3. Distrust shortened URLs in physical QRs. A legitimate business QR usually doesn't hide the URL behind a shortener.
4. Don't enter credentials on sites reached by scanning a public QR you don't control. If they ask you to log in, open the app or official site yourself from scratch.
5. For payments: if you're going to pay after scanning a QR, check that the URL is the official payment gateway and not a strange domain imitating it.

What to do if you've already fallen for it

Immediate steps if you entered data on a suspicious site:

• Change passwords of affected services from another device.
• If you gave bank details: call your bank and block the card. Review recent transactions.
• Enable two-factor authentication on every critical account if you didn't have it.
• Report the fraud to your country's cybersecurity authority (IC3 in the US, Action Fraud in the UK, INCIBE in Spain).
• If you suspect malware on your phone: review recently installed apps, run a reputable mobile antivirus, consider resetting the device.

For businesses: how to protect the QRs you place

If your business uses QRs (restaurants, events, transport, retail), you're a target too: if an attacker places stickers over yours, the reputational damage is yours.

Best practices:

• Print the QR onto the surface itself, not on a removable sticker. Much harder to tamper with.
• Laminate or protect outdoor QR signs.
• Periodically check the physical QRs in your business, especially payment ones.
• Use your own domain in the QR destination. Generic domains or shorteners are suspicious by themselves.
• Train your team to spot suspicious stickers on your business surfaces.
• Notify customers if you discover tampering.

Is it dangerous to generate my own QRs?

Generating your own QR isn't a risk — the QR you create for your website, WiFi or vCard isn't malicious.
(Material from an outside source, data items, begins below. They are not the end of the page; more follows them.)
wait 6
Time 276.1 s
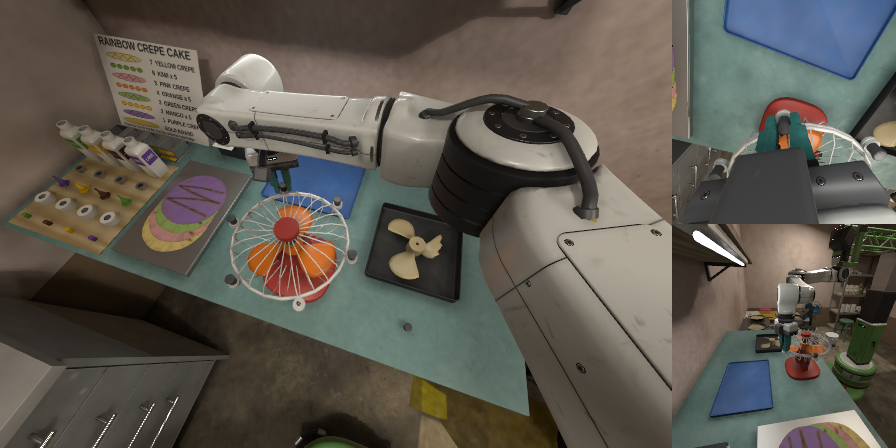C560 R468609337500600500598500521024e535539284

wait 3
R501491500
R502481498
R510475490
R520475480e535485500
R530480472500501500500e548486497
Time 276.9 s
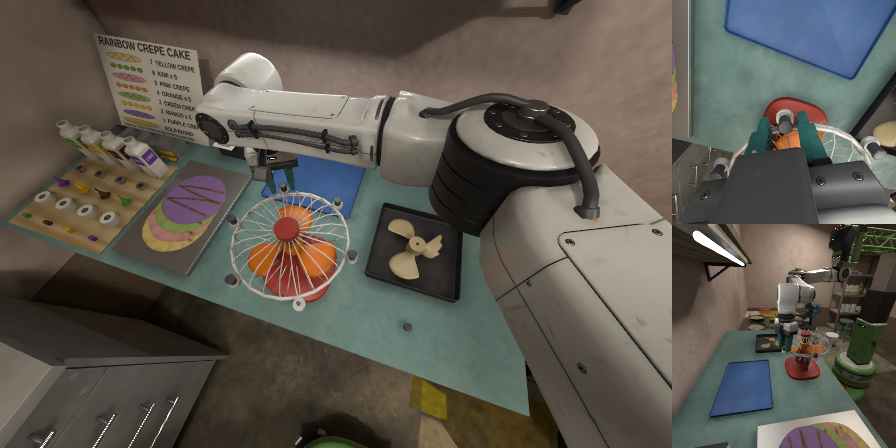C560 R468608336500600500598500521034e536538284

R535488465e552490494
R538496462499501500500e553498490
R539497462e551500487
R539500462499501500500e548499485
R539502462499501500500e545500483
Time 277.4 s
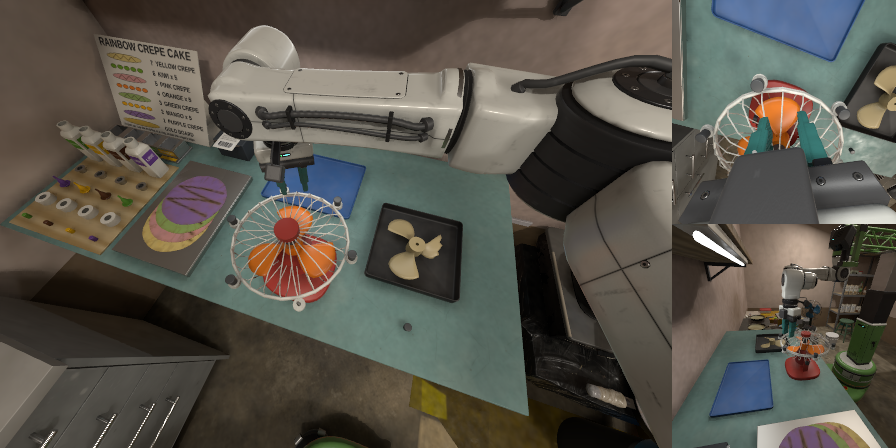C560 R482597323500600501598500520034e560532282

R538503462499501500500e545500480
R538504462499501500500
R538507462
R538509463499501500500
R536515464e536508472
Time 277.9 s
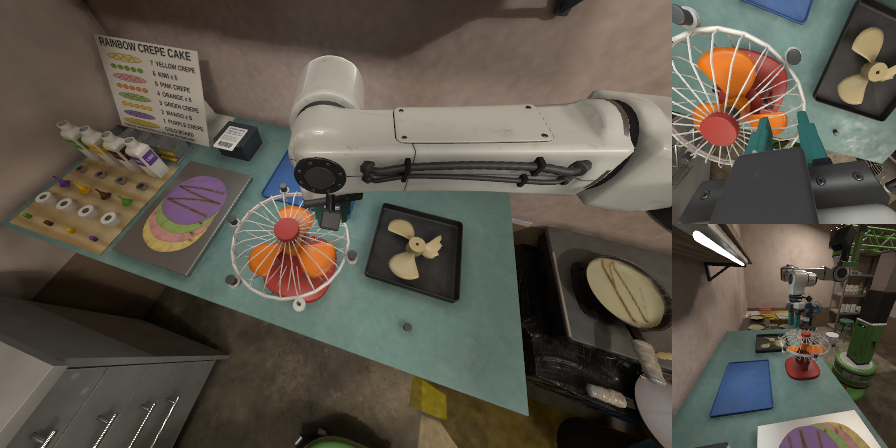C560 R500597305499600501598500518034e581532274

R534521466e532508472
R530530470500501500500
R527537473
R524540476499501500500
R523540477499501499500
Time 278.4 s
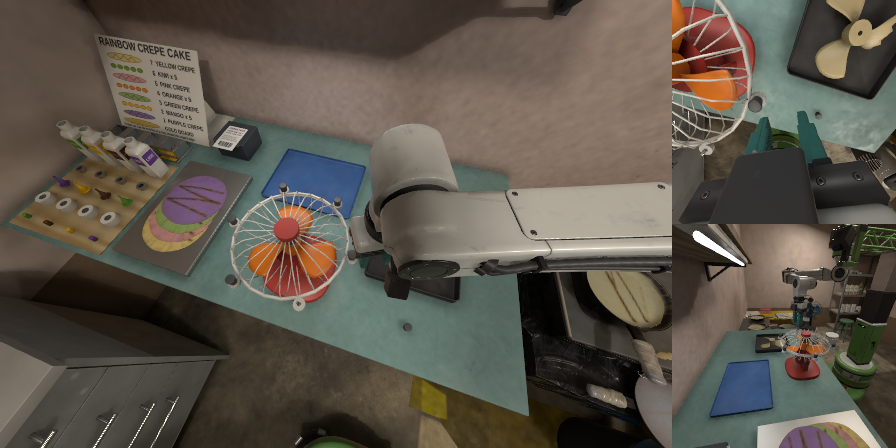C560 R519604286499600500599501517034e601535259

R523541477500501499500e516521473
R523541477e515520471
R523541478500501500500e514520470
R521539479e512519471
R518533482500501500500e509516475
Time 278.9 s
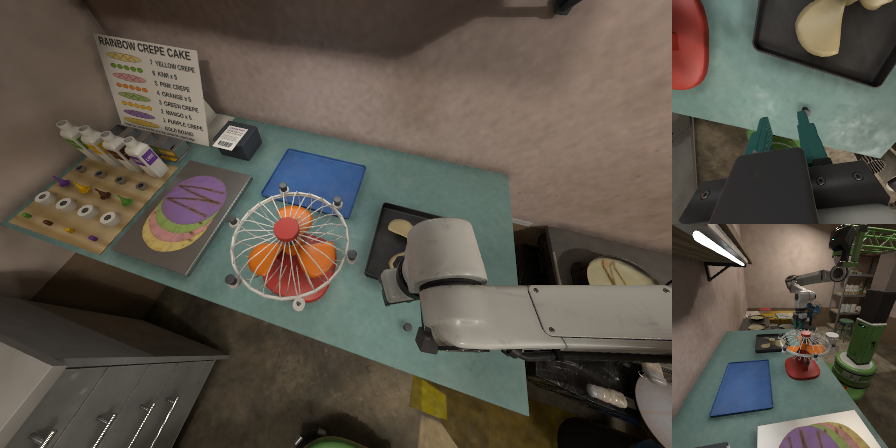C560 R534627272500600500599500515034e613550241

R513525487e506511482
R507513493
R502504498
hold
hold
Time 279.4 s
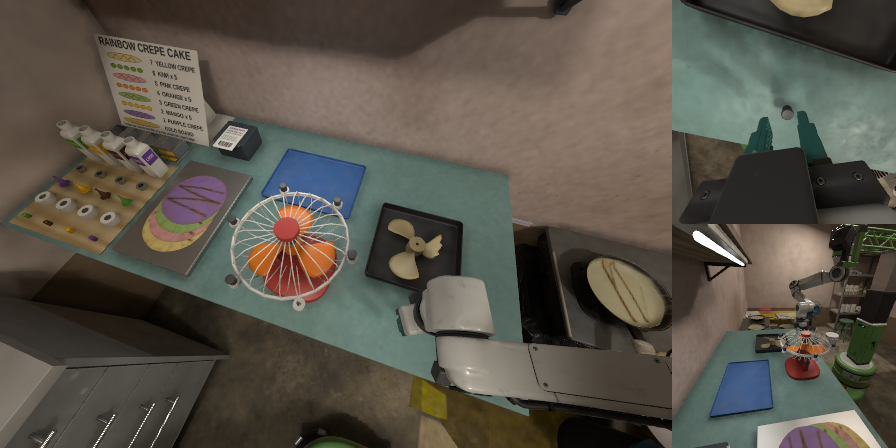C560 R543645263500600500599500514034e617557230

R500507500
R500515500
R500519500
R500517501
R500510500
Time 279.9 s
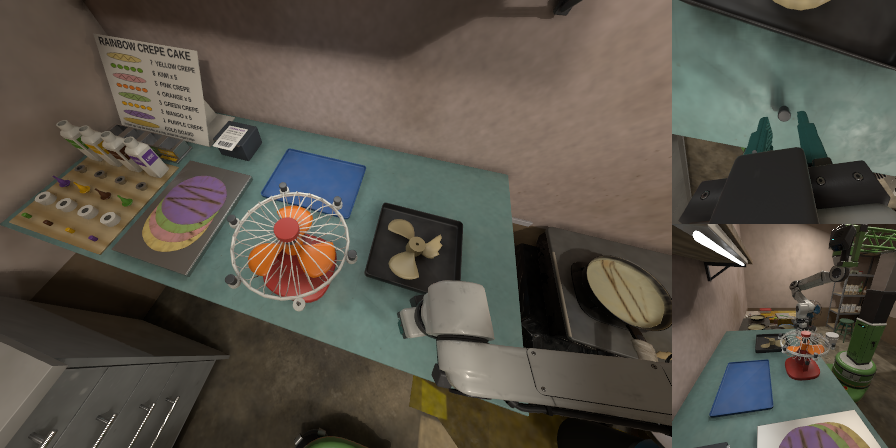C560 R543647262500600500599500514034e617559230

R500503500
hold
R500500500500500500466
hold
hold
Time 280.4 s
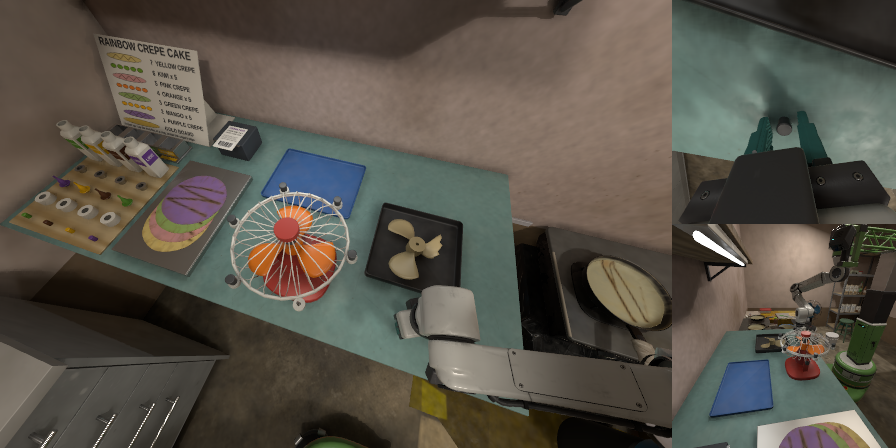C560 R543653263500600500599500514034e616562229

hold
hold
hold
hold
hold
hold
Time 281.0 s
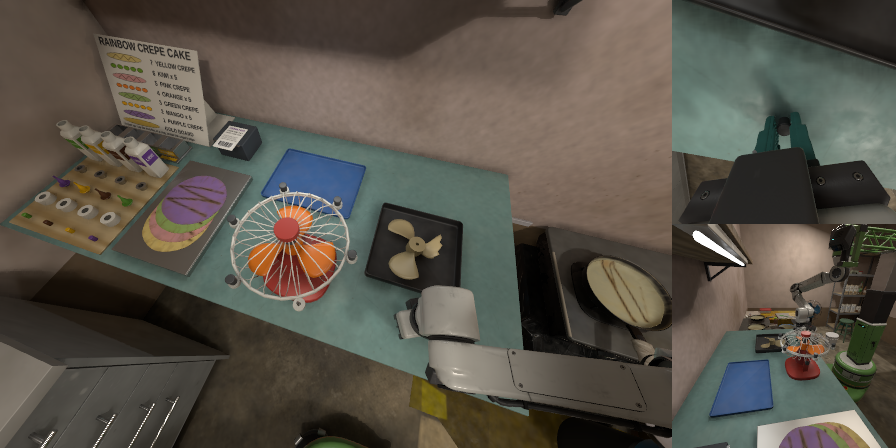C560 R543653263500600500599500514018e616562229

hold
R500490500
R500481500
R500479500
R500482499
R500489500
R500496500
The risk is in other people's QRs you scan.

That said, when generating your own QRs, two things matter:

• That your generator doesn't exfiltrate the data you enter (especially important if you encode WiFi passwords, personal data in vCards or payment information). Use generators that work 100% in the browser and don't require an account.
• That the QR points to a domain you control. Avoid intermediate shorteners when possible: any compromise of the shortener turns your QRs into weapons for third parties.

QRcito generates QRs entirely in your browser and uses no redirection. The QR destination is exactly what you type.

Bottom line

Quishing is traditional phishing in new wrapping: the QR code. The favourite attack vector is a manipulated sticker in places where people expect to scan without thinking. The defence is reading the URL before opening it, distrusting suspicious stickers, and not entering credentials on sites reached through unverified QRs.
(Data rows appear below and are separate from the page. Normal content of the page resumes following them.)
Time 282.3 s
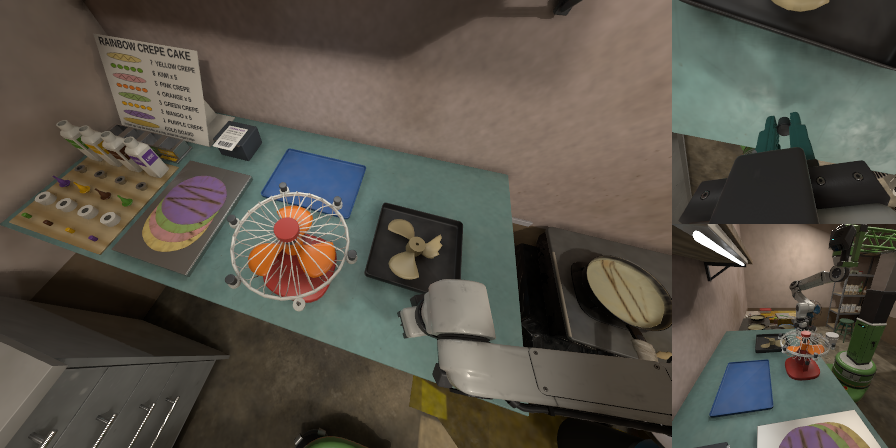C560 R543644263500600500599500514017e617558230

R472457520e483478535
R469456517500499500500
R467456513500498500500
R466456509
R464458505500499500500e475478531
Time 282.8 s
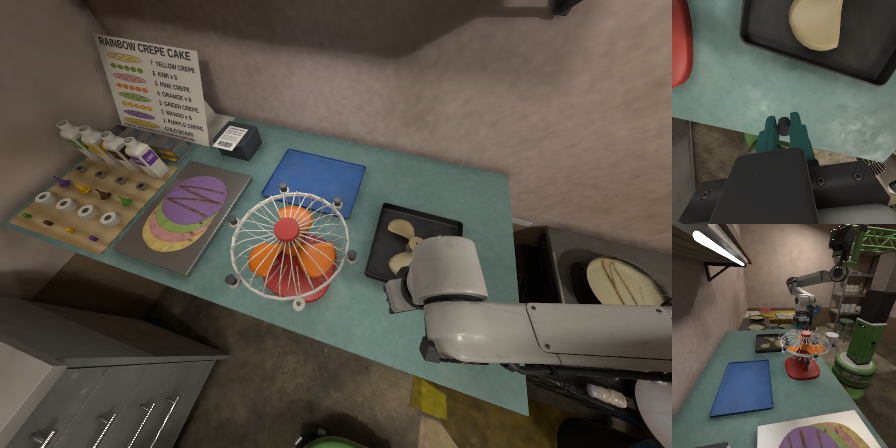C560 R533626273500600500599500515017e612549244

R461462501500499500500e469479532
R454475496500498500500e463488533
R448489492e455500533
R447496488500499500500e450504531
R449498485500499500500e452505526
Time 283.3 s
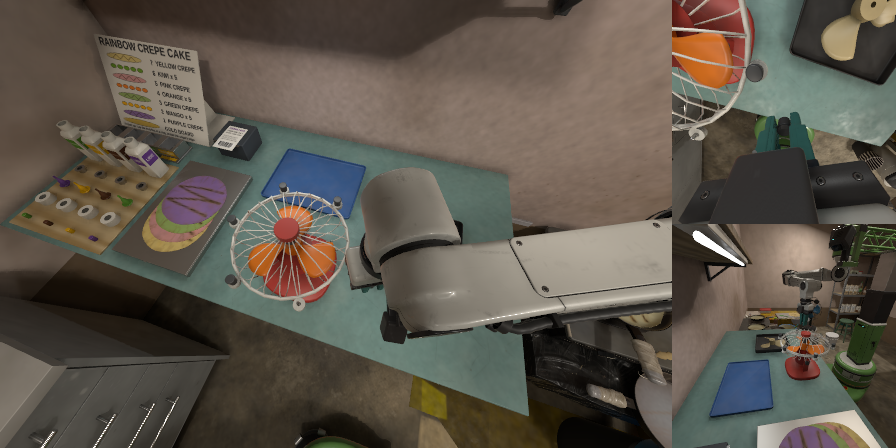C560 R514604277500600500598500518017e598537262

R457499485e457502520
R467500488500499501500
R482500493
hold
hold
For your own QRs, make sure to generate them in tools that don't send your data to a server and don't introduce redirects you don't control.

FAQ

Is quishing the same as phishing? Almost. Quishing is phishing where the bait is a QR instead of a link or email. The fraudulent part still happens on a malicious website.

Can a QR code install a virus just by scanning it? Not directly. The QR contains no executable code, just data (usually a URL). The damage happens in what comes next: if the URL leads you to download a malicious app or a fraudulent site, that's where the risk lives.

Is it safe to scan a QR in a restaurant or on an official sign? Usually yes, but check there are no stickers placed over the original. If the URL the phone shows looks strange or uses a shortener, don't open it.

Does an antivirus help against quishing? Some paid QR readers have filters against malicious domains. Most native cameras don't, but they do show the URL before opening it. That URL is your first line of defence.

How do I know if the site a QR took me to is official? Look at the main domain in the browser bar, check the HTTPS certificate, and compare with the official website by searching Google yourself. If it doesn't match exactly, don't enter data.